ATP-mediated Activation of the NADPH Oxidase DUOX1 Mediates Airway Epithelial Responses to Bacterial Stimuli

Activation of the NADPH oxidase homolog dual oxidase 1 (DUOX1) within the airway epithelium represents a key mechanism of innate airway host defense, through enhanced production of H₂O₂, which mediates cellular signaling pathways that regulate the production of various inflammatory mediators.
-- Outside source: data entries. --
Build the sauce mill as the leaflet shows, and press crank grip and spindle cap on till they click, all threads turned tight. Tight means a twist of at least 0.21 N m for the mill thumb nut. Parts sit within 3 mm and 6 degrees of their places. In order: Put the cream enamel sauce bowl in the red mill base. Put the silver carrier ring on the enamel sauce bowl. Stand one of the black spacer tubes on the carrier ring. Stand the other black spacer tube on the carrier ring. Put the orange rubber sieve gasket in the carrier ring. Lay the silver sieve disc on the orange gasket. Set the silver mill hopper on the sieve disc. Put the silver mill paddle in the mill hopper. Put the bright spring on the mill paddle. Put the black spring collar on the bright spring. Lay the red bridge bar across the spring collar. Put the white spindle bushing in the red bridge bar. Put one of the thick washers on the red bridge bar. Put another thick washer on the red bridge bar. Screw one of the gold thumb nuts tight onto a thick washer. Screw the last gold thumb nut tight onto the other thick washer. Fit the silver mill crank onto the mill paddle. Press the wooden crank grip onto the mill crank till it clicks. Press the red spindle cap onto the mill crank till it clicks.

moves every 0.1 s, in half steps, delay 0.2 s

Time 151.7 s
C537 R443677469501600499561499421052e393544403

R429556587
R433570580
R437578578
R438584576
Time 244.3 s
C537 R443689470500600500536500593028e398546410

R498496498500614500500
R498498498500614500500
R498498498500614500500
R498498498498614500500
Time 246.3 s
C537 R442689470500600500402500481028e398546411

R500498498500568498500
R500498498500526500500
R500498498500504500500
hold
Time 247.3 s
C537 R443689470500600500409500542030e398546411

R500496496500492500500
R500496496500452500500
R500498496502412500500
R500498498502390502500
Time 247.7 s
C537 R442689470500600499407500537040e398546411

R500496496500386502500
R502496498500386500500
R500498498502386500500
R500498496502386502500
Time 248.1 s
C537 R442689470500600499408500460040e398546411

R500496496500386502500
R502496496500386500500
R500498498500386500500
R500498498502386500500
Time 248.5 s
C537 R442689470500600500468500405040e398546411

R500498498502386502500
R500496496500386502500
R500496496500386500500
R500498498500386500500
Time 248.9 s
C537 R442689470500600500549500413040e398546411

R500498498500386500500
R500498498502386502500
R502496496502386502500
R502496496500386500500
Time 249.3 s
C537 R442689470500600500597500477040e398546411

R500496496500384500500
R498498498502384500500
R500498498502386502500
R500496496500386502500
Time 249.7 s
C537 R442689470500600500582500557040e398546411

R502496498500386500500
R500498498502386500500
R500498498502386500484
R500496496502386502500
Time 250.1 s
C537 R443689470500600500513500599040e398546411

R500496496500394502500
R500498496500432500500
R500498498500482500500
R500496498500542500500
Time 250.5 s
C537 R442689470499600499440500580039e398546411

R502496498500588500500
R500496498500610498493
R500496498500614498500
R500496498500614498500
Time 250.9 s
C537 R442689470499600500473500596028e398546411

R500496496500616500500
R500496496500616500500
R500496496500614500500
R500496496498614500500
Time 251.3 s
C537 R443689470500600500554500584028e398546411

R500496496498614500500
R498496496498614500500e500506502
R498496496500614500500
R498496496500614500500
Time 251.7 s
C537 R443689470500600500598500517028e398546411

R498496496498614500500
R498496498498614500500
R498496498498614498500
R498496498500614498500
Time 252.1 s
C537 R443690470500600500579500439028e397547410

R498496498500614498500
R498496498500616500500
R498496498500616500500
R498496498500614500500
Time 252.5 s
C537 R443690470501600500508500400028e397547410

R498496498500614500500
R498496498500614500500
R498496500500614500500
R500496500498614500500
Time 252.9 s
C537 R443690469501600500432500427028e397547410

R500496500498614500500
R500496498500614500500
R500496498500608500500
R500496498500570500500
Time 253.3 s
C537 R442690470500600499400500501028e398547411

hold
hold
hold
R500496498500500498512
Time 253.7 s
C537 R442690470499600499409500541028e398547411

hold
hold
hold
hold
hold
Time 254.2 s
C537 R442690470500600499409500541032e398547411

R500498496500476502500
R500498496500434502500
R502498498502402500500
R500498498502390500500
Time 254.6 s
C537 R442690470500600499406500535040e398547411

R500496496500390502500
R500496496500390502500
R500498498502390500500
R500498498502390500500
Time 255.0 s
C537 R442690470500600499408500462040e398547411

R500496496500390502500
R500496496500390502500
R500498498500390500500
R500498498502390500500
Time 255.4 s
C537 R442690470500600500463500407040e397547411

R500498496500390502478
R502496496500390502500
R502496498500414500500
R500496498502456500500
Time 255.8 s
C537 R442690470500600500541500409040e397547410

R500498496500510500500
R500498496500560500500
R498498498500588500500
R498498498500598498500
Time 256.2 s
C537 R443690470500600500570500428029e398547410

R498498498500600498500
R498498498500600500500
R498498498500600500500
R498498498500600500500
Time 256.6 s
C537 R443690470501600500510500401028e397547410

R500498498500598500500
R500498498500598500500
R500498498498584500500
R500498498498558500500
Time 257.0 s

Production of the CXC chemokine interleukin (IL)-8/CXCL8 forms a common epithelial response to many diverse stimuli, including bacterial and viral triggers, environmental oxidants, and other biological mediators, suggesting the potential involvement of a common signaling pathway that may involve DUOX1-dependent H₂O₂ production. Following previous reports showing that DUOX1 is activated by extracellular ATP and purinergic receptor stimulation, this study demonstrates that airway epithelial IL-8 production in response to several bacterial stimuli involves ATP release and DUOX1 activation. ATP-mediated DUOX1 activation resulted in the activation of ERK1/2 and NF-κB pathways, which was associated with epidermal growth factor receptor (EGFR) ligand shedding by ADAM17 (a disintegrin and metalloproteinase-17). Although ATP-mediated ADAM17 activation and IL-8 release were not prevented by extracellular H₂O₂ scavenging by catalase, these responses were attenuated by intracellular scavengers of H₂O₂ or related oxidants, suggesting an intracellular redox signaling mechanism. Both ADAM17 activation and IL-8 release were suppressed by inhibitors of EGFR/ERK1/2 signaling, which can regulate ADAM17 activity by serine/threonine phosphorylation. Collectively, our results indicate that ATP-mediated DUOX1 activation represents a common response mechanism to several environmental stimuli, involving H₂O₂-dependent EGFR/ERK activation, ADAM17 activation, and EGFR ligand shedding, leading to amplified epithelial EGFR activation and IL-8 production.